His newest book, Damned, has an interesting premise and a 13-year-old girl as a protagonist. His last try at a feminine protagonist, Diary, was uneven at best. I was curious to see if he could pull this off (although by choosing a pre-pubescent girl, he at least made it a little easier on himself, difference-from-males-wise).

So here’s what I think, in short, because I hate long book and movie reviews that could serve as a miniature version of the book or movie. None of that here.

Even though the book opens with our 13-year-old hero, Madison, in a filthy cage in Hell, and the wordsmithery is fun and, well, Diablo Cody-esque, I didn’t feel compelled to keep reading until about halfway through, where the one important bit of plot intrigue is revealed. From page 1 to page 124, our author relies on Madison’s snappy banter with her Hell-mates, her memories of her jet-setting parents and her tours through Palahniuk’s concept of Hell, which, if not exactly biblically based, is very Palahniuk-y, being equal parts jolly and gross. It’s a long set-up to the payoff. A slow burn. I understand. But it made the first half of the book less than a page turner.

By the end I was thoroughly on board. However, Palahniuk’s use of dropping the reader into a scene with few linear time-line cues gave the book a dream-like hue, and I became more than a little worried that I was heading toward one of those “and then she woke up smelling eggs and bacon” endings.

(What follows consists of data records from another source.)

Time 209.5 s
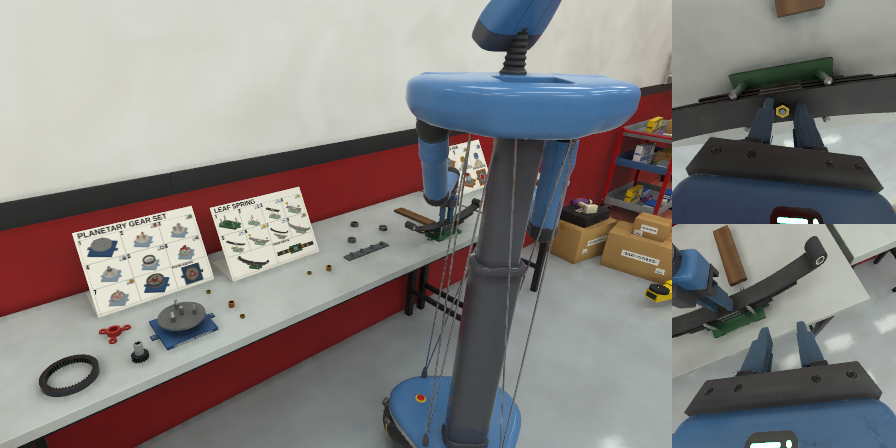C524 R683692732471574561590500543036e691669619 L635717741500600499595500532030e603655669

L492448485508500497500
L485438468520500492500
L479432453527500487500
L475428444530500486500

Luckily, he did not disappoint me with one of those, but he disappointed in a larger way with the last sentence, as he certainly had not hinted that this would be a BOOK ONE in a SERIES.

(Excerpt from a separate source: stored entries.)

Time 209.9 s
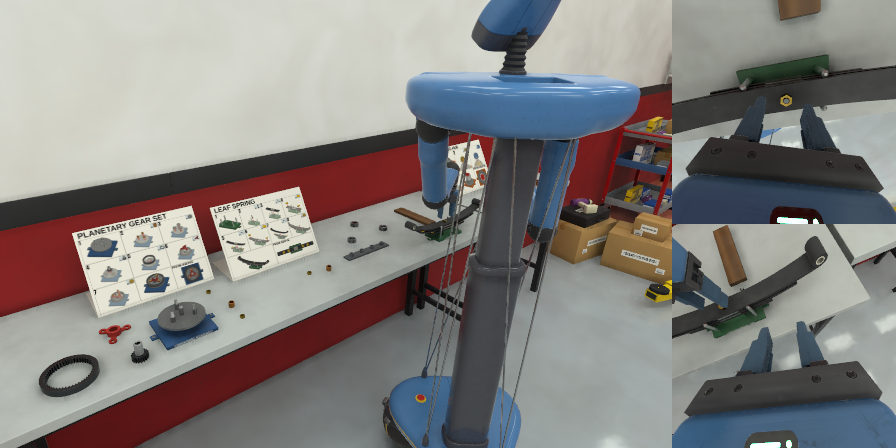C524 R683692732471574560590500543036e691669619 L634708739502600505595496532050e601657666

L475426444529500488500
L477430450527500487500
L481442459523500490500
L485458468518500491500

My final thought was to wonder why he had not collaborated with an artist and made Madison’s story into a series of illustrated novels. His imaginative imagery of Hell and the super-hero qualities Madison eventually develops are ideally suited for illustration. Okay, Chuck, I’LL do it if you can’t find anybody else. But think about it. Pictures of Hell’s ever-growing lake of semen? The dunes of discarded nail clippings? A conquering 13-year-old heroine with a belt of spoils, including Hitler’s scalped mustache? That’s comic book stuff right there.